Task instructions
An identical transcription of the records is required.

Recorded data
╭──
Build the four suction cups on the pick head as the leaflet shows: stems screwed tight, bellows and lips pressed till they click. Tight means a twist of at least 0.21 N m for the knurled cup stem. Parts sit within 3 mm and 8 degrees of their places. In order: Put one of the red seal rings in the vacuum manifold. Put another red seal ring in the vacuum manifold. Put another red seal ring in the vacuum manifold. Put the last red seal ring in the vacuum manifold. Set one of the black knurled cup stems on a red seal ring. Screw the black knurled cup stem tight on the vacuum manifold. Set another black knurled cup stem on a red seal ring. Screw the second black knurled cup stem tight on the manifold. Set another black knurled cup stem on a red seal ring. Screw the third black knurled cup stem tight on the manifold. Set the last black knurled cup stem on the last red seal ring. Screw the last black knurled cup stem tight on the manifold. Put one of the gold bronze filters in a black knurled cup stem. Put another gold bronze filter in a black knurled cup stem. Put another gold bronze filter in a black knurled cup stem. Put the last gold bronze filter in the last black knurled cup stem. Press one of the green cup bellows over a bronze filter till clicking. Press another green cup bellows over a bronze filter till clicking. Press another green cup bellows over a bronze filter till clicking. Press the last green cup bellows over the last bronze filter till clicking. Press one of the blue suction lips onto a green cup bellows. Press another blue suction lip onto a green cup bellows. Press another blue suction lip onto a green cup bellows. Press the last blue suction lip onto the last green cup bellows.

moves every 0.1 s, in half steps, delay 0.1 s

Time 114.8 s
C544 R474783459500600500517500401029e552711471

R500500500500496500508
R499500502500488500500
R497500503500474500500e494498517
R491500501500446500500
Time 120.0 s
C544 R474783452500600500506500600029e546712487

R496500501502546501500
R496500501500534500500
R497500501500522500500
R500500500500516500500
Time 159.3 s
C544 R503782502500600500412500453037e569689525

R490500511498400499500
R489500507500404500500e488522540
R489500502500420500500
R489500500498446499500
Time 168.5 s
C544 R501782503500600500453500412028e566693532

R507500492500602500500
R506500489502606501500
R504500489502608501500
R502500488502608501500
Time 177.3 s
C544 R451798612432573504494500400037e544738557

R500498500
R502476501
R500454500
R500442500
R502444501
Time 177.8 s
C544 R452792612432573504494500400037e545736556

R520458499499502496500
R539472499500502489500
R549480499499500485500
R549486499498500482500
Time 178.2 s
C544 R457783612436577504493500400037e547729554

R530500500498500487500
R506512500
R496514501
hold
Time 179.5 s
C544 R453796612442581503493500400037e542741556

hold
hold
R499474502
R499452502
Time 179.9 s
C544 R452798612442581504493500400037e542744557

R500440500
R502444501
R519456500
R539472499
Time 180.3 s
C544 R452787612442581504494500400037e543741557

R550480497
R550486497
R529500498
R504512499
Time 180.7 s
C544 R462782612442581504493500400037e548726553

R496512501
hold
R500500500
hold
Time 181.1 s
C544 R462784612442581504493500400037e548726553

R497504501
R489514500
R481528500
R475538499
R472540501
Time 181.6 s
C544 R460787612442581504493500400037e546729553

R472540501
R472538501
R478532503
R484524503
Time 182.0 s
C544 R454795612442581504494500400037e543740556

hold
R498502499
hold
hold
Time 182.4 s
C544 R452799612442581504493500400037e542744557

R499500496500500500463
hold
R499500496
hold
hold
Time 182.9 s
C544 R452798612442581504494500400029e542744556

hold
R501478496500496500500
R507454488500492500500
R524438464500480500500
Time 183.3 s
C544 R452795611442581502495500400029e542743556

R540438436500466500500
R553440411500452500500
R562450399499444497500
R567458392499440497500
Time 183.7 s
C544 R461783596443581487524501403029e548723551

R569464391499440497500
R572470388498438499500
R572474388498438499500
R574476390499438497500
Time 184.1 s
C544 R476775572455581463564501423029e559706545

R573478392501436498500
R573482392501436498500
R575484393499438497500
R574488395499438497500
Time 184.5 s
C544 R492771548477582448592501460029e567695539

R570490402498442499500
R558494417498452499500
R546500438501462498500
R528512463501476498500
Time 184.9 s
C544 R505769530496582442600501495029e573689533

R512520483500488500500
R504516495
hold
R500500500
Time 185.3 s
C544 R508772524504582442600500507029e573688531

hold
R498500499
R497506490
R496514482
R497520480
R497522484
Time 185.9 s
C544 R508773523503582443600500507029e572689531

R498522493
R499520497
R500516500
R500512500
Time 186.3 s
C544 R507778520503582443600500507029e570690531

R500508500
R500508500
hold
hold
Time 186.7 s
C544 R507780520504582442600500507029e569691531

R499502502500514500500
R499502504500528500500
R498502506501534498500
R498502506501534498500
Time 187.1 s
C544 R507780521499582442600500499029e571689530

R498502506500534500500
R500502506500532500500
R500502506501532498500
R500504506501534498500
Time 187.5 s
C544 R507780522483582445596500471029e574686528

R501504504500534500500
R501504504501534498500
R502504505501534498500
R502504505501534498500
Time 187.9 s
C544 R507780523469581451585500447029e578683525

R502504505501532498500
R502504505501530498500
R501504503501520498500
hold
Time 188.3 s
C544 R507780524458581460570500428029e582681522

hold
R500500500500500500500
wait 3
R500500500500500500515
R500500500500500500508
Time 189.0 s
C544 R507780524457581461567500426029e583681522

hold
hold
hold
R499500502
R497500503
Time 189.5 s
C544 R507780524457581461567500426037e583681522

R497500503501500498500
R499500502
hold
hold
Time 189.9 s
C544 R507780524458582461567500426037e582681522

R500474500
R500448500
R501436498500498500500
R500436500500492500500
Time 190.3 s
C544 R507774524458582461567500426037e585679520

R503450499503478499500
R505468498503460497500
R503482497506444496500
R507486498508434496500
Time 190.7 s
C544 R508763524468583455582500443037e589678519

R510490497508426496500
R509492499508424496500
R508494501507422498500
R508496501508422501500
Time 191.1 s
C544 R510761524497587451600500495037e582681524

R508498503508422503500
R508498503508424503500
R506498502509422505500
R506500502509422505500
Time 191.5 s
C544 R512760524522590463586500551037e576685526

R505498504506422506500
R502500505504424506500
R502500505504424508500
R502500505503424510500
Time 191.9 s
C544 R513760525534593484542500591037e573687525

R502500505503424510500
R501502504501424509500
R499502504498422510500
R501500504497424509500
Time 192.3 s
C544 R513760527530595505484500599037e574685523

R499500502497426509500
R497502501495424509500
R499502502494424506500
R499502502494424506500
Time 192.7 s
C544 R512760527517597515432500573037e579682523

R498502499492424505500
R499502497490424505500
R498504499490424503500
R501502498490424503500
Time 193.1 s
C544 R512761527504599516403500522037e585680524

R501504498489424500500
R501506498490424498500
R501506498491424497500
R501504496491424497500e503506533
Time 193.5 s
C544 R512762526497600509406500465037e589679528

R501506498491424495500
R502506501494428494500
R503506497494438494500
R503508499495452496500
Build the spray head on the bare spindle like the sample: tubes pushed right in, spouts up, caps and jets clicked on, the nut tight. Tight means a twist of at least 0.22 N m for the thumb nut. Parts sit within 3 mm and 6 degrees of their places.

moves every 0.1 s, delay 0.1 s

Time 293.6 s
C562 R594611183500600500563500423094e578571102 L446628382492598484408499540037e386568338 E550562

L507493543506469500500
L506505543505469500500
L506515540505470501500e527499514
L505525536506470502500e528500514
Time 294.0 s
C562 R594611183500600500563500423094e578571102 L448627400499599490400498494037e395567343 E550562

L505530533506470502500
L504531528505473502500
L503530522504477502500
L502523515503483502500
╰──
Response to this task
Build the four suction cups on the pick head as the leaflet shows: stems screwed tight, bellows and lips pressed till they click. Tight means a twist of at least 0.21 N m for the knurled cup stem. Parts sit within 3 mm and 8 degrees of their places. In order: Put one of the red seal rings in the vacuum manifold. Put another red seal ring in the vacuum manifold. Put another red seal ring in the vacuum manifold. Put the last red seal ring in the vacuum manifold. Set one of the black knurled cup stems on a red seal ring. Screw the black knurled cup stem tight on the vacuum manifold. Set another black knurled cup stem on a red seal ring. Screw the second black knurled cup stem tight on the manifold. Set another black knurled cup stem on a red seal ring. Screw the third black knurled cup stem tight on the manifold. Set the last black knurled cup stem on the last red seal ring. Screw the last black knurled cup stem tight on the manifold. Put one of the gold bronze filters in a black knurled cup stem. Put another gold bronze filter in a black knurled cup stem. Put another gold bronze filter in a black knurled cup stem. Put the last gold bronze filter in the last black knurled cup stem. Press one of the green cup bellows over a bronze filter till clicking. Press another green cup bellows over a bronze filter till clicking. Press another green cup bellows over a bronze filter till clicking. Press the last green cup bellows over the last bronze filter till clicking. Press one of the blue suction lips onto a green cup bellows. Press another blue suction lip onto a green cup bellows. Press another blue suction lip onto a green cup bellows. Press the last blue suction lip onto the last green cup bellows.

moves every 0.1 s, in half steps, delay 0.1 s

Time 114.8 s
C544 R474783459500600500517500401029e552711471

R500500500500496500508
R499500502500488500500
R497500503500474500500e494498517
R491500501500446500500
Time 120.0 s
C544 R474783452500600500506500600029e546712487

R496500501502546501500
R496500501500534500500
R497500501500522500500
R500500500500516500500
Time 159.3 s
C544 R503782502500600500412500453037e569689525

R490500511498400499500
R489500507500404500500e488522540
R489500502500420500500
R489500500498446499500
Time 168.5 s
C544 R501782503500600500453500412028e566693532

R507500492500602500500
R506500489502606501500
R504500489502608501500
R502500488502608501500
Time 177.3 s
C544 R451798612432573504494500400037e544738557

R500498500
R502476501
R500454500
R500442500
R502444501
Time 177.8 s
C544 R452792612432573504494500400037e545736556

R520458499499502496500
R539472499500502489500
R549480499499500485500
R549486499498500482500
Time 178.2 s
C544 R457783612436577504493500400037e547729554

R530500500498500487500
R506512500
R496514501
hold
Time 179.5 s
C544 R453796612442581503493500400037e542741556

hold
hold
R499474502
R499452502
Time 179.9 s
C544 R452798612442581504493500400037e542744557

R500440500
R502444501
R519456500
R539472499
Time 180.3 s
C544 R452787612442581504494500400037e543741557

R550480497
R550486497
R529500498
R504512499
Time 180.7 s
C544 R462782612442581504493500400037e548726553

R496512501
hold
R500500500
hold
Time 181.1 s
C544 R462784612442581504493500400037e548726553

R497504501
R489514500
R481528500
R475538499
R472540501
Time 181.6 s
C544 R460787612442581504493500400037e546729553

R472540501
R472538501
R478532503
R484524503
Time 182.0 s
C544 R454795612442581504494500400037e543740556

hold
R498502499
hold
hold
Time 182.4 s
C544 R452799612442581504493500400037e542744557

R499500496500500500463
hold
R499500496
hold
hold
Time 182.9 s
C544 R452798612442581504494500400029e542744556

hold
R501478496500496500500
R507454488500492500500
R524438464500480500500
Time 183.3 s
C544 R452795611442581502495500400029e542743556

R540438436500466500500
R553440411500452500500
R562450399499444497500
R567458392499440497500
Time 183.7 s
C544 R461783596443581487524501403029e548723551

R569464391499440497500
R572470388498438499500
R572474388498438499500
R574476390499438497500
Time 184.1 s
C544 R476775572455581463564501423029e559706545

R573478392501436498500
R573482392501436498500
R575484393499438497500
R574488395499438497500
Time 184.5 s
C544 R492771548477582448592501460029e567695539

R570490402498442499500
R558494417498452499500
R546500438501462498500
R528512463501476498500
Time 184.9 s
C544 R505769530496582442600501495029e573689533

R512520483500488500500
R504516495
hold
R500500500
Time 185.3 s
C544 R508772524504582442600500507029e573688531

hold
R498500499
R497506490
R496514482
R497520480
R497522484
Time 185.9 s
C544 R508773523503582443600500507029e572689531

R498522493
R499520497
R500516500
R500512500
Time 186.3 s
C544 R507778520503582443600500507029e570690531

R500508500
R500508500
hold
hold
Time 186.7 s
C544 R507780520504582442600500507029e569691531

R499502502500514500500
R499502504500528500500
R498502506501534498500
R498502506501534498500
Time 187.1 s
C544 R507780521499582442600500499029e571689530

R498502506500534500500
R500502506500532500500
R500502506501532498500
R500504506501534498500
Time 187.5 s
C544 R507780522483582445596500471029e574686528

R501504504500534500500
R501504504501534498500
R502504505501534498500
R502504505501534498500
Time 187.9 s
C544 R507780523469581451585500447029e578683525

R502504505501532498500
R502504505501530498500
R501504503501520498500
hold
Time 188.3 s
C544 R507780524458581460570500428029e582681522

hold
R500500500500500500500
wait 3
R500500500500500500515
R500500500500500500508
Time 189.0 s
C544 R507780524457581461567500426029e583681522

hold
hold
hold
R499500502
R497500503
Time 189.5 s
C544 R507780524457581461567500426037e583681522

R497500503501500498500
R499500502
hold
hold
Time 189.9 s
C544 R507780524458582461567500426037e582681522

R500474500
R500448500
R501436498500498500500
R500436500500492500500
Time 190.3 s
C544 R507774524458582461567500426037e585679520

R503450499503478499500
R505468498503460497500
R503482497506444496500
R507486498508434496500
Time 190.7 s
C544 R508763524468583455582500443037e589678519

R510490497508426496500
R509492499508424496500
R508494501507422498500
R508496501508422501500
Time 191.1 s
C544 R510761524497587451600500495037e582681524

R508498503508422503500
R508498503508424503500
R506498502509422505500
R506500502509422505500
Time 191.5 s
C544 R512760524522590463586500551037e576685526

R505498504506422506500
R502500505504424506500
R502500505504424508500
R502500505503424510500
Time 191.9 s
C544 R513760525534593484542500591037e573687525

R502500505503424510500
R501502504501424509500
R499502504498422510500
R501500504497424509500
Time 192.3 s
C544 R513760527530595505484500599037e574685523

R499500502497426509500
R497502501495424509500
R499502502494424506500
R499502502494424506500
Time 192.7 s
C544 R512760527517597515432500573037e579682523

R498502499492424505500
R499502497490424505500
R498504499490424503500
R501502498490424503500
Time 193.1 s
C544 R512761527504599516403500522037e585680524

R501504498489424500500
R501506498490424498500
R501506498491424497500
R501504496491424497500e503506533
Time 193.5 s
C544 R512762526497600509406500465037e589679528

R501506498491424495500
R502506501494428494500
R503506497494438494500
R503508499495452496500
Build the spray head on the bare spindle like the sample: tubes pushed right in, spouts up, caps and jets clicked on, the nut tight. Tight means a twist of at least 0.22 N m for the thumb nut. Parts sit within 3 mm and 6 degrees of their places.

moves every 0.1 s, delay 0.1 s

Time 293.6 s
C562 R594611183500600500563500423094e578571102 L446628382492598484408499540037e386568338 E550562

L507493543506469500500
L506505543505469500500
L506515540505470501500e527499514
L505525536506470502500e528500514
Time 294.0 s
C562 R594611183500600500563500423094e578571102 L448627400499599490400498494037e395567343 E550562

L505530533506470502500
L504531528505473502500
L503530522504477502500
L502523515503483502500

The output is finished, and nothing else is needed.